Última actualización: martes, 29 de junio de 2010 - 20:30 GMT

"Espías": entre la Guerra Fría y la "cumbre de la hamburguesa"

Barack Obama y Dimitry Medvedev

Los presidentes de EE.UU. y Rusia compartieron una hamburguesa la semana pasada.

El documento que contiene las demandas del Departamento de Justicia de Estados Unidos contra de 11 supuestos espías del gobierno ruso, es rico en detalles y puede leerse como si se tratara de una novela de espionaje que data de la época de la Guerra Fría.

Excepto que en este caso, los hombres y mujeres acusados de espiar para Rusia estaban utilizando tecnología del siglo XXI y la Guerra Fría -el enfrentamiento ideológico que tuvo lugar entre EE.UU. y la extinta Unión Soviética entre 1945 y 1991- ya terminó.

De hecho, apenas la semana pasada, los presidentes de EE.UU. y Rusia almorzaron juntos hamburguesas con papas fritas.

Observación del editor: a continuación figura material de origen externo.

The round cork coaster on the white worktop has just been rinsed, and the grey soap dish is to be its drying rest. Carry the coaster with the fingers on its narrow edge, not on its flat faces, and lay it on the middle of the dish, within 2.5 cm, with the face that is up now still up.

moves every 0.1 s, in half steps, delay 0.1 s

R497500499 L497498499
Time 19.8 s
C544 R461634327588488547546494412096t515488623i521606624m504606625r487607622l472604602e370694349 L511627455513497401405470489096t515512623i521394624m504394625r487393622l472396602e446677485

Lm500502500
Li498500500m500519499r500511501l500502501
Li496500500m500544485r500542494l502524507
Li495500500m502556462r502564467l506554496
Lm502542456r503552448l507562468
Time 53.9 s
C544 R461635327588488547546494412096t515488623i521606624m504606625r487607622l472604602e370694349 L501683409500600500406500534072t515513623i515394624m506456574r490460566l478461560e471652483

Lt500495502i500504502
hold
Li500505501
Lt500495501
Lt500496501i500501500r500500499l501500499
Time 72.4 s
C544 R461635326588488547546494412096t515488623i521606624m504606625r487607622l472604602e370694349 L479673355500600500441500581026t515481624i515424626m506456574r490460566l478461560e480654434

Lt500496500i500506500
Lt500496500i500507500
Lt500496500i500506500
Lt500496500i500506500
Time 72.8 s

Entonces, ¿qué estaban haciendo los presuntos espías? Aparentemente, los acusados se dedicaban a ganarse la confianza de estadounidenses poderosos o muy bien informados en lugares tales como Nueva York, Nueva Jersey, Boston y Washington.

Se habrían codeado con los más importantes financistas de Nueva York, con ex funcionarios del gobierno estadounidense y miembros del Congreso que tenían conocimiento sobre el tema nuclear.

Sus jefes les habrían pedido que se "americanizaran" -que se adaptaran a la forma de vida de los estadounidenses- así que se compraron casas e intentaron integrarseen la sociedad.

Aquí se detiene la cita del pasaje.